Evaluating Efficiency and Effectiveness of Federated Learning Approaches in Knowledge Extraction Tasks

Federated Learning is a valuable instrument for building AI-based systems that preserve the privacy and security of sensitive data, based on the main concept of shifting no more the data to the edges but moving computations to data, avoiding the collection, sharing, and use of such data by third parties. More robust federated learning systems should be able of preventing malicious inference over both data exchanged during training and the final trained model while ensuring the resulting model also has acceptable predictive accuracy. This study proposes a preliminary analysis to investigate and evaluate the effectiveness and efficiency of a federated approach to ensure valid classification accuracy and data security. A real case study from the ANDROIDS project, concerning the application of machine learning-based systems for supporting mental-health disorders detection, was considered. Large amounts of sensitive patient information are collected, which must be obfuscated or anonymized to provide a preliminary level of protection.
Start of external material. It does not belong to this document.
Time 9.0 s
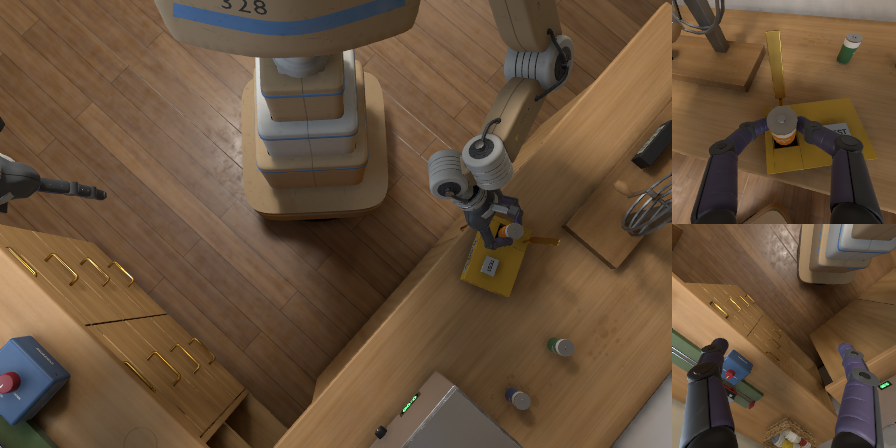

Unfortunately, the real bottleneck lies in the difficulty of extracting all sensitive data for anonymization, due to a lot of data to handle as well as the considerable effort required. We propose a Natural Language Processing approach for sensitive knowledge detection and classification, performed by adopting a federated approach. Accuracy decay and latency introduced by applying a decentralized learning approach compared to the same task and data performed in a centralized way were evaluated. Preliminary results proved that effectiveness can be reached by a correct tuning of the federated algorithm and by choosing the right number of participants to the federation.